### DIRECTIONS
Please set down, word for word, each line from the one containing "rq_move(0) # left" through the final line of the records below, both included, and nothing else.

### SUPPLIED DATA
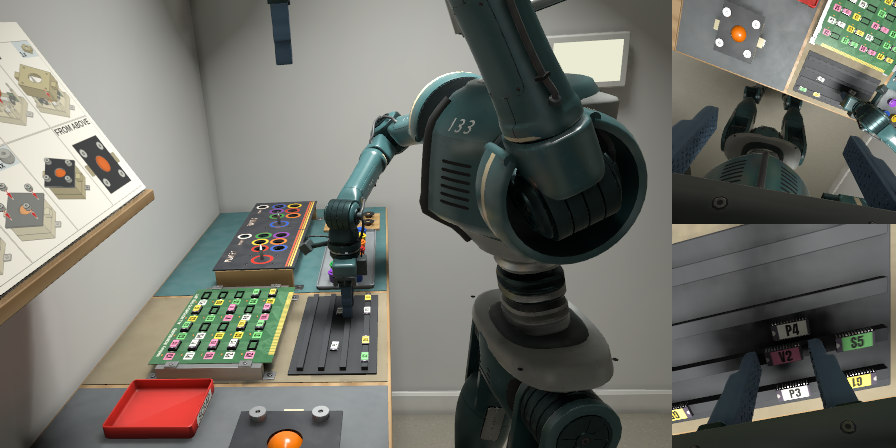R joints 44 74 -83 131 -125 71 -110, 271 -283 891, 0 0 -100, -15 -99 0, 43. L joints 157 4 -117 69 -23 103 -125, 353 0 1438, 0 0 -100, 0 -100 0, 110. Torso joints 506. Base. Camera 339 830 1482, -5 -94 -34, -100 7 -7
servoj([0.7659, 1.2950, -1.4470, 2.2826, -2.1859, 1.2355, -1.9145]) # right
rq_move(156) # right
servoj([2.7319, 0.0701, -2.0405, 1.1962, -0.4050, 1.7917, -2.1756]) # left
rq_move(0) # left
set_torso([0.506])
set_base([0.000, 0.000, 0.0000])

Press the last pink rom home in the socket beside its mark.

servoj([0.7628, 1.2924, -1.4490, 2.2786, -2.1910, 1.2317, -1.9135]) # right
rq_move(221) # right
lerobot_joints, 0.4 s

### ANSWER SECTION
rq_move(0) # left
set_torso([0.506])
set_base([0.000, 0.000, 0.0000])

Press the last pink rom home in the socket beside its mark.

servoj([0.7628, 1.2924, -1.4490, 2.2786, -2.1910, 1.2317, -1.9135]) # right
rq_move(221) # right
lerobot_joints, 0.4 s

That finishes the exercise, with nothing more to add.